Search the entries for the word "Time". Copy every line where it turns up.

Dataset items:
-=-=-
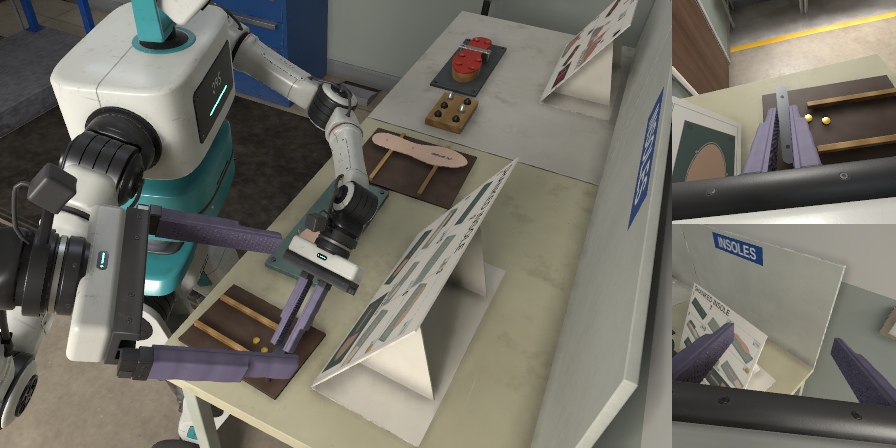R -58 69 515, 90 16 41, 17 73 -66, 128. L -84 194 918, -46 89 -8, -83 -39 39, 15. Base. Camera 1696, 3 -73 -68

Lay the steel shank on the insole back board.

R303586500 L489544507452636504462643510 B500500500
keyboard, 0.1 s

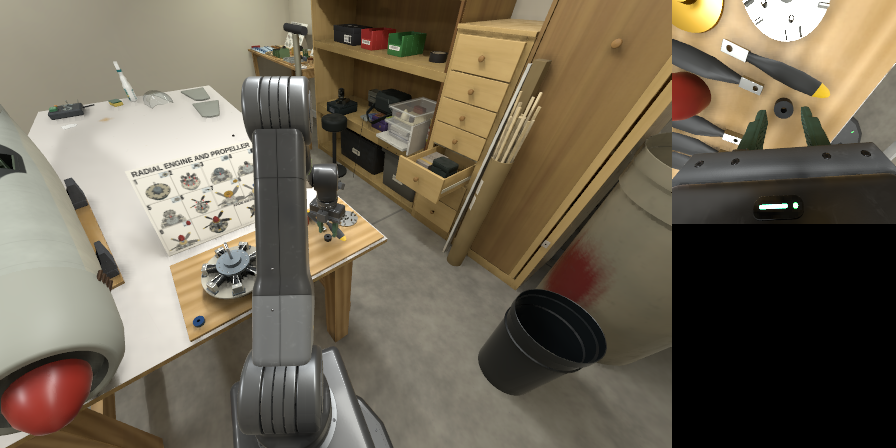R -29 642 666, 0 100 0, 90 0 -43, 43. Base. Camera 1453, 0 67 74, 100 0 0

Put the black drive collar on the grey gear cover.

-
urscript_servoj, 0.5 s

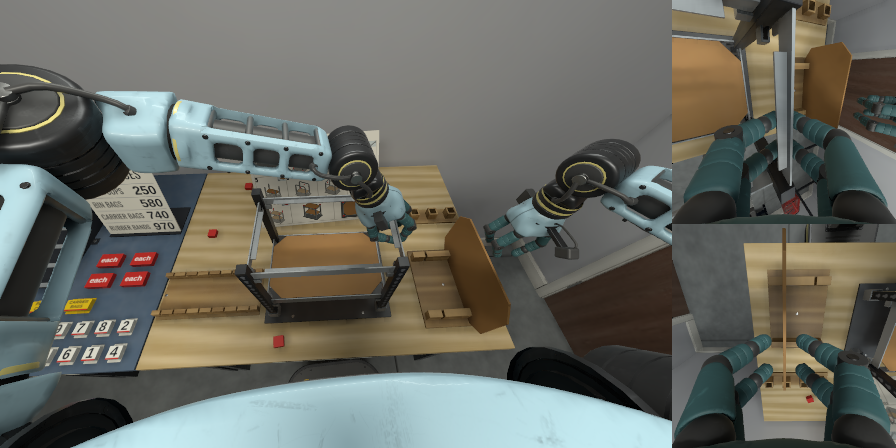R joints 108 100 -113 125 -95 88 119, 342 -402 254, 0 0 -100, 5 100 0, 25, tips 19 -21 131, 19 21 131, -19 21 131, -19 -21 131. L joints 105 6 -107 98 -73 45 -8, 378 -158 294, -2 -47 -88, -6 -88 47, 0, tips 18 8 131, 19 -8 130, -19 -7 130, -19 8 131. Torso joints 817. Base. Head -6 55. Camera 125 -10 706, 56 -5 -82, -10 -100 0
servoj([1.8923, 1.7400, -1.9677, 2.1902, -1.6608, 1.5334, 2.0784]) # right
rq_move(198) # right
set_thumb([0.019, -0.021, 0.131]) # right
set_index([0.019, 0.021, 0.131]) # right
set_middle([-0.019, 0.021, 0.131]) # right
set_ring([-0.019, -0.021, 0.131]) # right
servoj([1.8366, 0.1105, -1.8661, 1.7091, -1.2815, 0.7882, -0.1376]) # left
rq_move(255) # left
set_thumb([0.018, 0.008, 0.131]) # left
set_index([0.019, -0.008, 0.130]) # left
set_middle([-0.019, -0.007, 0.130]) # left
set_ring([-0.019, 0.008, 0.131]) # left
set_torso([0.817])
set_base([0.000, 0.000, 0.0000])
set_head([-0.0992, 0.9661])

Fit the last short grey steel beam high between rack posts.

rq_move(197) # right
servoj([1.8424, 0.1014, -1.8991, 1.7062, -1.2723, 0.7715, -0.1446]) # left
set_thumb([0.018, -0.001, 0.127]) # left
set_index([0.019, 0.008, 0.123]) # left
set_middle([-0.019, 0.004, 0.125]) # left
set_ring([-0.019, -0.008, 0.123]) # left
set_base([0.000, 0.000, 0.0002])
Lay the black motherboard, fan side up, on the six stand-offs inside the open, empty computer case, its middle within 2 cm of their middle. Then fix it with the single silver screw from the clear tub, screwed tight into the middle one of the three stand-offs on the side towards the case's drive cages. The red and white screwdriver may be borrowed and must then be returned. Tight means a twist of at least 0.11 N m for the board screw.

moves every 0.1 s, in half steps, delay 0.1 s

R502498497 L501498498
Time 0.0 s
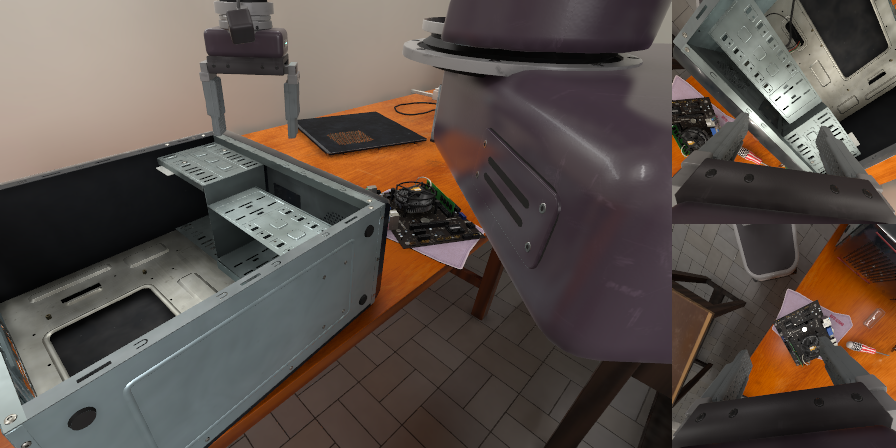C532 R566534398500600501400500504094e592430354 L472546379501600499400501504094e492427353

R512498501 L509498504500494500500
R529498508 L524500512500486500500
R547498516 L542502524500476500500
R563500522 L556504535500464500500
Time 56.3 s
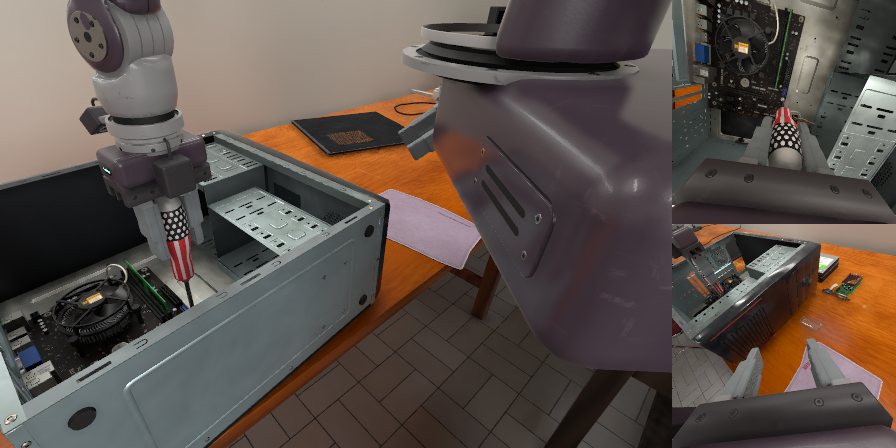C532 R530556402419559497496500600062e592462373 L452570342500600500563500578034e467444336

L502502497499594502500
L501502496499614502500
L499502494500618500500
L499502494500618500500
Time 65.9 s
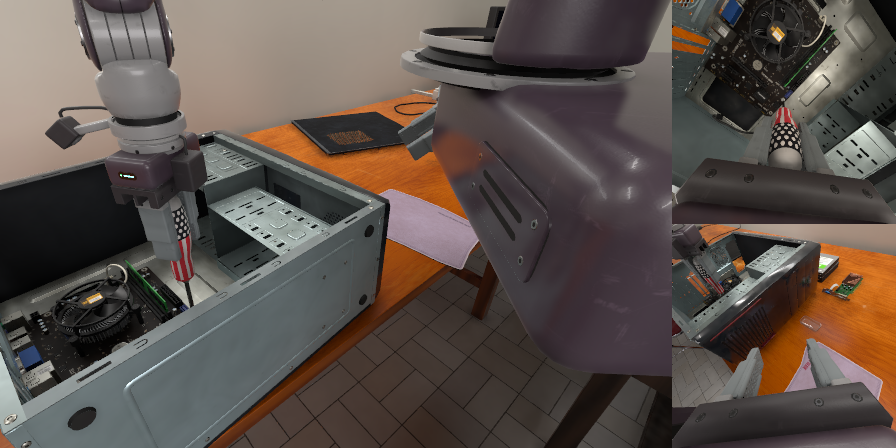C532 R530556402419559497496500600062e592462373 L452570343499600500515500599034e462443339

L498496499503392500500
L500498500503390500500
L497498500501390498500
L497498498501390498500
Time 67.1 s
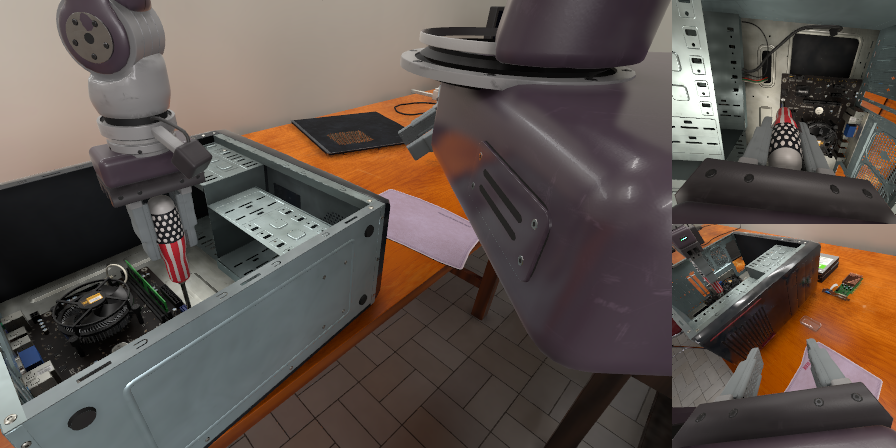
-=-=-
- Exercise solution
Time 0.0 s
Time 56.3 s
Time 65.9 s
Time 67.1 s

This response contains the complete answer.